Image Transfer Grade: C+

 

Audio Transfer

 LanguageRemote Access
DS 2.0Englishyes
PCMEnglishyes


Audio Transfer Review: One doesn't expect much from a documentary covering back to the technological innovations of the early 20th century, so when I found some nice LFE effects at the beginning of episode two, and during the coverage of WWI, I was frankly surprised. We looked at each other as if we were impressed—and we were! There are times where the incidental music is sent through the surrounds, for enveloping dramatic impact. Otherwise, as one might expect, this is mainly a center channel-based soundtrack.

Audio Transfer Grade: B-

 

Disc Extras

Static menu
Scene Access with 124 cues and remote access
Subtitles/Captions in English, Spanish and French with remote access
Packaging: other
2 Discs
2-Sided disc(s)
Layers: DVD-18

Extra Extras:
  1. Newsreels
  2. 36-page scene access and index booklet
Extras Review: The only real supplement is fun and worthwhile, indeed, as there is over an hour of newsreels from the 1920s on through. By side:

1a) Josephine Baker singing in what seems to be a boxing ring; Amelia Earhart breaking flying records to the sounds of the 1812 Overture; a trip upon a Zeppelin (luckily not the Hindenburg); a spot of 1920s fashion; a 160th anniversary of the Marine corps. (I ran into a bit of pixelation and freeze-up of the disc here).

1b) "Wings of the West" cross-continental airplanes; the opening of Gone With The Wind; Canadian quintuplets; British Civil Defense warning to "carry your gas mask"; The 1945 War for Israel's Independence following the United Nations' declaration of Israeli statehood; Carmen Miranda in all her fruitful splendor; Babe Zaharias wins the National Golf Open; a German circus act newsreel that presages David Letterman's stupid human and pet tricks (shows how similar the music and narration was between the two warring countries); Willa Wurthington, women's water skiing champion; the 25th Silver Skates, including a performance by Dick Buttons, Olympic skating announcer.

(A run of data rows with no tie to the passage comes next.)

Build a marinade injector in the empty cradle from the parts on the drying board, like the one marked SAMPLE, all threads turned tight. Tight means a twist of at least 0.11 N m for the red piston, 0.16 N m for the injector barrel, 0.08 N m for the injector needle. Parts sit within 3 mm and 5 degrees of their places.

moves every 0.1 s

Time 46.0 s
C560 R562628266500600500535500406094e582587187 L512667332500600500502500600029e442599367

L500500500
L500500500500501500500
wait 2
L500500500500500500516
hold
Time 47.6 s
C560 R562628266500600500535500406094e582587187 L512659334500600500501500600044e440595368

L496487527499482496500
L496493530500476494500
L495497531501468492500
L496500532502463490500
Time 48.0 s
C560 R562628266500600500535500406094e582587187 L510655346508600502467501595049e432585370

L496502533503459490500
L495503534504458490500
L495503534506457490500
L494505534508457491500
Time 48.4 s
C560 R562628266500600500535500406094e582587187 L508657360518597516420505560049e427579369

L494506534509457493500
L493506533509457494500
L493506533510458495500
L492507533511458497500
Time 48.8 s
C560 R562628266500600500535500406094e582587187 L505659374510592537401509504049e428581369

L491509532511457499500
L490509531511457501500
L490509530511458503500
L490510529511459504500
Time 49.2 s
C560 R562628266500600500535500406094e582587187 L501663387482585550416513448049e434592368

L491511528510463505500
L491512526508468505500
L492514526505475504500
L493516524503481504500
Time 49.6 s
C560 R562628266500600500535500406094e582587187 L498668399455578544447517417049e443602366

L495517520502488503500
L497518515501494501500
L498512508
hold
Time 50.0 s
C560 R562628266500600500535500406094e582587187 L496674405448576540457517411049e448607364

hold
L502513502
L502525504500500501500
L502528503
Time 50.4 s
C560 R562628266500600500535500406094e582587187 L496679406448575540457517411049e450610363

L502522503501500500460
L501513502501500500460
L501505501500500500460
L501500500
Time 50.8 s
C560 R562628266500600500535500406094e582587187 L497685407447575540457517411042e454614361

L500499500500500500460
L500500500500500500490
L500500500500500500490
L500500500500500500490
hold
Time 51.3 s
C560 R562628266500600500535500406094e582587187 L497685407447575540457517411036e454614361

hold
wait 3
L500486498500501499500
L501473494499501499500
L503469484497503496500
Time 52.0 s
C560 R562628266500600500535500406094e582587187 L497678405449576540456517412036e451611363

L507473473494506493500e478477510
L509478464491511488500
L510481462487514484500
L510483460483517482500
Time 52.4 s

2a) Hep cat teenagers; the Hoola Hoop; flying saucer spottings in the tradition of all great old sci-fi films; fashion ware including WingDing dresses; 2-way wrist watch radio ala Dick Tracy (precursor of the cell phone?); more fashion—this time with Parisian paper dresses; New Year's 1967; technical advances like satellite dishes and video telephones (oops!); Concorde 001.

2b) The most fascinating newsreel from the late 1960s or early 70s claiming RCA was pressing metal video discs (about the size of a DVD, that allowed viewers to watch whole movies uninterrupted—they show Butch Cassidy And The Sundance Kid—what was that about?); Cesar Chavez's United Farm Workers; Laser shows; El Savador's Somoza falls to the Sandanistas; the Iran Hostage Crisis.

The 36-page booklet containing a list of chapter titles and a complete index of everything, place or person discussed in this film is well done and classy. The only thing missing is a listing of the above newsreel contents, but I think I'll forgive MPI. Impressive.

Extras Grade: B-

 

Final Comments

This really is a nice set, although with a slightly larger price tag than most of us are used to dishing out. I do think however, that product like this is absolutely vital to the growth of our favorite format, and holds the key to its acceptance into the mass culture. Highly recommended.